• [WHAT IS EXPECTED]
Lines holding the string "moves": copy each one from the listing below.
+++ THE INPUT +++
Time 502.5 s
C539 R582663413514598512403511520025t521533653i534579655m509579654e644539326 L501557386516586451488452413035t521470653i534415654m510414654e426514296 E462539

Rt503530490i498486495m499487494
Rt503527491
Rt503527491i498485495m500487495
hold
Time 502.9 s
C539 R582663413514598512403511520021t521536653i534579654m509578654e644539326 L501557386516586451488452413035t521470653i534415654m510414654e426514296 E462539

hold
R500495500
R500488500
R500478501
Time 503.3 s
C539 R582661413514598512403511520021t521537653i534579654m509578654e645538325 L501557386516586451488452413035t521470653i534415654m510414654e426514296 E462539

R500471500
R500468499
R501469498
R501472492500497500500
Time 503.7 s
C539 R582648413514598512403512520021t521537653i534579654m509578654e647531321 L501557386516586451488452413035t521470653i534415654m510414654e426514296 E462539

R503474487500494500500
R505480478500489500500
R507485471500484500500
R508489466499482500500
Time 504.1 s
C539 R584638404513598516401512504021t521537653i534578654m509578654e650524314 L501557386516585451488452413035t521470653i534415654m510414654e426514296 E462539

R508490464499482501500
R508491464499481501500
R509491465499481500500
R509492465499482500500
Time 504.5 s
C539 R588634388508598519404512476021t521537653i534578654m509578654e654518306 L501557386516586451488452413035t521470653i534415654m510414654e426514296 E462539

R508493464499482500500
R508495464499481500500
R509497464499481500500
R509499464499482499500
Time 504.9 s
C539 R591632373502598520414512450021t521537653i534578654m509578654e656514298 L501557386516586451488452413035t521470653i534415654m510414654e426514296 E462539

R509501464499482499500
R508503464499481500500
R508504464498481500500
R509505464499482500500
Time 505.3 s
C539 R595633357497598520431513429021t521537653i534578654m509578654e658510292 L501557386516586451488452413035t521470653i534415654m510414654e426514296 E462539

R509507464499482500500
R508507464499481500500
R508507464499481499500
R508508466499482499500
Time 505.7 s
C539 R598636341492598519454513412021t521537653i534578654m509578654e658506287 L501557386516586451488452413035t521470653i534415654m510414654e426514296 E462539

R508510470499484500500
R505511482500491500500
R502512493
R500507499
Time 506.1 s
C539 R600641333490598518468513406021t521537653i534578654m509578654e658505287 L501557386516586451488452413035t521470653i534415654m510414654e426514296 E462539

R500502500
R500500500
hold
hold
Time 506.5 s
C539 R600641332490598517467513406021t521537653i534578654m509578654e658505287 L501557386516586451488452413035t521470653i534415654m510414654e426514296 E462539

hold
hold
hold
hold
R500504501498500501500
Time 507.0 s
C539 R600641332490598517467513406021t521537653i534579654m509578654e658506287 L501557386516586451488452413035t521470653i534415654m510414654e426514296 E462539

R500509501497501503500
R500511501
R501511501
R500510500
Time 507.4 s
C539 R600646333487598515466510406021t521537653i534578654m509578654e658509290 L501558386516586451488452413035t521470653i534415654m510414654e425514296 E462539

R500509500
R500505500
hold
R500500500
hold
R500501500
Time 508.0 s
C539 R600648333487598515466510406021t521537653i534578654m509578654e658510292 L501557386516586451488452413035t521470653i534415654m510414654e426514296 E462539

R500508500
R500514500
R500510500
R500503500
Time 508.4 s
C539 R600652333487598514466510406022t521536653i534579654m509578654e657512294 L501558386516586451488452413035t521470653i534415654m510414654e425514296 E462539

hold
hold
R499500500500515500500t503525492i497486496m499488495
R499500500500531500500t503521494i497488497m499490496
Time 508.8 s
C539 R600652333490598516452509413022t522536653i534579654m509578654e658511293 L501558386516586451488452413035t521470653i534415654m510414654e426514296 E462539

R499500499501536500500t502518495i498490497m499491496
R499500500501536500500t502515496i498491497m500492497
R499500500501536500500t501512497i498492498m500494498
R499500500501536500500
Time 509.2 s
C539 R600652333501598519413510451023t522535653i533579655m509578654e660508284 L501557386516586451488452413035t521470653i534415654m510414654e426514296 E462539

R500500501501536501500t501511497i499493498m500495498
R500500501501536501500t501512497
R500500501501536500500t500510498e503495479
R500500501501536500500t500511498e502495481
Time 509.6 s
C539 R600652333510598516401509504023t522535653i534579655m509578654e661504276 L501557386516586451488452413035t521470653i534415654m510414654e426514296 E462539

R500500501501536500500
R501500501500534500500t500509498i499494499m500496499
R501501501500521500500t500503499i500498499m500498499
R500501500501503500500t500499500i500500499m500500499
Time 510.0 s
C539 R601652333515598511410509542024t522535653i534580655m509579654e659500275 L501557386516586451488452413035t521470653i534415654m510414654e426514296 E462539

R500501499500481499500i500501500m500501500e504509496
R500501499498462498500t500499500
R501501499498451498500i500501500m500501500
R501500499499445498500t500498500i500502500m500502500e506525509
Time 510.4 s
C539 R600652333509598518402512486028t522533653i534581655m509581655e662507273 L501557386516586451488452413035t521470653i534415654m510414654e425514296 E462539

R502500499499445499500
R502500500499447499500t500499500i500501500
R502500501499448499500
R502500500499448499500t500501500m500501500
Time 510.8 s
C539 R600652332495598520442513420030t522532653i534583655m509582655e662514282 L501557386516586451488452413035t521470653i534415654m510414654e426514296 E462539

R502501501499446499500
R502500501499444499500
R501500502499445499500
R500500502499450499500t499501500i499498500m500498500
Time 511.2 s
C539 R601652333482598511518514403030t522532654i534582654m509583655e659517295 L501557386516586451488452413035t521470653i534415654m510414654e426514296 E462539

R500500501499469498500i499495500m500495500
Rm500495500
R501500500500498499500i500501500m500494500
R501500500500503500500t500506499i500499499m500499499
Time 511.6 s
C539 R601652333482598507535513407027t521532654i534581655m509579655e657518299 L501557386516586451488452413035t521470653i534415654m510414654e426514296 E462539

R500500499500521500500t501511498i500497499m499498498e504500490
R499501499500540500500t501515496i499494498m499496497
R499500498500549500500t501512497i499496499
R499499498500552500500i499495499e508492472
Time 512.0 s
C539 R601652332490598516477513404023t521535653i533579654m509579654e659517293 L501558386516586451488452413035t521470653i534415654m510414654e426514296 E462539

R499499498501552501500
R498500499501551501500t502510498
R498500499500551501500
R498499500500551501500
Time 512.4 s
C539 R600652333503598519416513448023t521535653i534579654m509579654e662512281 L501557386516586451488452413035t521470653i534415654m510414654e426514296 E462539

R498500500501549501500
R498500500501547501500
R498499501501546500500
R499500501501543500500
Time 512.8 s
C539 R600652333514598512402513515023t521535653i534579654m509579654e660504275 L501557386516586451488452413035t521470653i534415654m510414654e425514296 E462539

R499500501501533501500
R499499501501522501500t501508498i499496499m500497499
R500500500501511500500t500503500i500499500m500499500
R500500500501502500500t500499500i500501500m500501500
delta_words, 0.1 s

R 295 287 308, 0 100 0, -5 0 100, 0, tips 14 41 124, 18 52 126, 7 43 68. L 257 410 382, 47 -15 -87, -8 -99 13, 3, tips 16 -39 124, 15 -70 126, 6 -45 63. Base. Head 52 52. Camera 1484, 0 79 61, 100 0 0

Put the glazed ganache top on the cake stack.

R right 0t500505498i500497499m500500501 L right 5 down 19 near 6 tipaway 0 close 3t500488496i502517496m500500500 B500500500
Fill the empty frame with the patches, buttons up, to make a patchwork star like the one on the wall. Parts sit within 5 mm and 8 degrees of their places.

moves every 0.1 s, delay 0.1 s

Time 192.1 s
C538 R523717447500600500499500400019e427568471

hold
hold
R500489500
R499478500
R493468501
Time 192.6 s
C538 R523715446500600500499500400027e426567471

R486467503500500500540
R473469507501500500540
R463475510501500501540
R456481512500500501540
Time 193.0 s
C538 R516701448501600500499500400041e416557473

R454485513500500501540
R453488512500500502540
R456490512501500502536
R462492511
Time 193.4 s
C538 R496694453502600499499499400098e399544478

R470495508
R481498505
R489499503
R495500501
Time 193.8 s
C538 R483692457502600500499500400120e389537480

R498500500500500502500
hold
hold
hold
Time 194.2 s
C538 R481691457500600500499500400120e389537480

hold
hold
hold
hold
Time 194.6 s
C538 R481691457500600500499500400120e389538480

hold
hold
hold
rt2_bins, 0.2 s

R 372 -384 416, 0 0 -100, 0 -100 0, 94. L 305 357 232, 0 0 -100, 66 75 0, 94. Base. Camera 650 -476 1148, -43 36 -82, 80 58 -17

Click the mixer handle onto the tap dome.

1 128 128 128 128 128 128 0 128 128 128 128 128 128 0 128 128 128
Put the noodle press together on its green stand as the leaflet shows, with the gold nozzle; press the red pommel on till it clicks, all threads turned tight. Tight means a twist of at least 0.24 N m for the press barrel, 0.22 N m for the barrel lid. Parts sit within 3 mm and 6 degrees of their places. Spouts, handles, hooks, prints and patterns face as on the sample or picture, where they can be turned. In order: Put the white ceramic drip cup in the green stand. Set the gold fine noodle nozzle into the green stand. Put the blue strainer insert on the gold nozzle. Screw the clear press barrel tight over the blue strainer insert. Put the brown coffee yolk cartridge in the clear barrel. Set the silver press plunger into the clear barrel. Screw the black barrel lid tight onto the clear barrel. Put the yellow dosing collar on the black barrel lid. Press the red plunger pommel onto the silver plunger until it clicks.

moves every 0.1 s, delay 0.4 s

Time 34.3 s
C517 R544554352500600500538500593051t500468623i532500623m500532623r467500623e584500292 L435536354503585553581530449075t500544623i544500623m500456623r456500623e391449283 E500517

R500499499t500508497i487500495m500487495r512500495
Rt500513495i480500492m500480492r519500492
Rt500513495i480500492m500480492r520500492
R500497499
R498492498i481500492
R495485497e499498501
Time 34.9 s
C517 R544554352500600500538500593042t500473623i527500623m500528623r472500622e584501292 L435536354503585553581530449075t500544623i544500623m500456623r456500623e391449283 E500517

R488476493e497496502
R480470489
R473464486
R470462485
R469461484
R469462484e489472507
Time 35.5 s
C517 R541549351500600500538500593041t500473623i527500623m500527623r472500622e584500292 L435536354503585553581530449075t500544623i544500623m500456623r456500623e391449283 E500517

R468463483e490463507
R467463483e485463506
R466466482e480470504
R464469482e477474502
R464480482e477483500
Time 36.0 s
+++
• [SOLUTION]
moves every 0.1 s, delay 0.1 s
moves every 0.1 s, delay 0.4 s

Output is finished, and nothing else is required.